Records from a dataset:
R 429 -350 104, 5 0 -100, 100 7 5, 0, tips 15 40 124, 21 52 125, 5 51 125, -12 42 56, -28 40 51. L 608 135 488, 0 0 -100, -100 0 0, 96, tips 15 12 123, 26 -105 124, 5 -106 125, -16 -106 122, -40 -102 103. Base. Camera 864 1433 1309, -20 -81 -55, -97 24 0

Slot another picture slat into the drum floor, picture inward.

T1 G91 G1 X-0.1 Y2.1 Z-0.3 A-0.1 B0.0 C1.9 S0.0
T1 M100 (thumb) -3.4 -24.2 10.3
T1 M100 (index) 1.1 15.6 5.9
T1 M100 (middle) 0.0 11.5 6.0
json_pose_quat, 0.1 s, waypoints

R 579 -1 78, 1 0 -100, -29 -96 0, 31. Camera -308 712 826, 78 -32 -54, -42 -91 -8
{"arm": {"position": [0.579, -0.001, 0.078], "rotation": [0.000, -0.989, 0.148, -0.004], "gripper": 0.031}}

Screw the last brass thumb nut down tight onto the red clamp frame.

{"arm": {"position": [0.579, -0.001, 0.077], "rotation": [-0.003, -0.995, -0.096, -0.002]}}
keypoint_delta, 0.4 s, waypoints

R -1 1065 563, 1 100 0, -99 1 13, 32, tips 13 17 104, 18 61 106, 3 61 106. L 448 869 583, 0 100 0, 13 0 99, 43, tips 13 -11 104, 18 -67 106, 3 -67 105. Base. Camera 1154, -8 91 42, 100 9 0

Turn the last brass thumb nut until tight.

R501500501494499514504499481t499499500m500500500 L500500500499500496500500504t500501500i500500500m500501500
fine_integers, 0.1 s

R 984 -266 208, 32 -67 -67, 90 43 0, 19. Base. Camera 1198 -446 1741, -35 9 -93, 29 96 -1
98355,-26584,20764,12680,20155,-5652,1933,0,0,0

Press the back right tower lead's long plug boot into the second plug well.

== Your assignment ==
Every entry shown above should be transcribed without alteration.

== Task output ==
R 429 -350 104, 5 0 -100, 100 7 5, 0, tips 15 40 124, 21 52 125, 5 51 125, -12 42 56, -28 40 51. L 608 135 488, 0 0 -100, -100 0 0, 96, tips 15 12 123, 26 -105 124, 5 -106 125, -16 -106 122, -40 -102 103. Base. Camera 864 1433 1309, -20 -81 -55, -97 24 0

Slot another picture slat into the drum floor, picture inward.

T1 G91 G1 X-0.1 Y2.1 Z-0.3 A-0.1 B0.0 C1.9 S0.0
T1 M100 (thumb) -3.4 -24.2 10.3
T1 M100 (index) 1.1 15.6 5.9
T1 M100 (middle) 0.0 11.5 6.0
json_pose_quat, 0.1 s, waypoints

R 579 -1 78, 1 0 -100, -29 -96 0, 31. Camera -308 712 826, 78 -32 -54, -42 -91 -8
{"arm": {"position": [0.579, -0.001, 0.078], "rotation": [0.000, -0.989, 0.148, -0.004], "gripper": 0.031}}

Screw the last brass thumb nut down tight onto the red clamp frame.

{"arm": {"position": [0.579, -0.001, 0.077], "rotation": [-0.003, -0.995, -0.096, -0.002]}}
keypoint_delta, 0.4 s, waypoints

R -1 1065 563, 1 100 0, -99 1 13, 32, tips 13 17 104, 18 61 106, 3 61 106. L 448 869 583, 0 100 0, 13 0 99, 43, tips 13 -11 104, 18 -67 106, 3 -67 105. Base. Camera 1154, -8 91 42, 100 9 0

Turn the last brass thumb nut until tight.

R501500501494499514504499481t499499500m500500500 L500500500499500496500500504t500501500i500500500m500501500
fine_integers, 0.1 s

R 984 -266 208, 32 -67 -67, 90 43 0, 19. Base. Camera 1198 -446 1741, -35 9 -93, 29 96 -1
98355,-26584,20764,12680,20155,-5652,1933,0,0,0

Press the back right tower lead's long plug boot into the second plug well.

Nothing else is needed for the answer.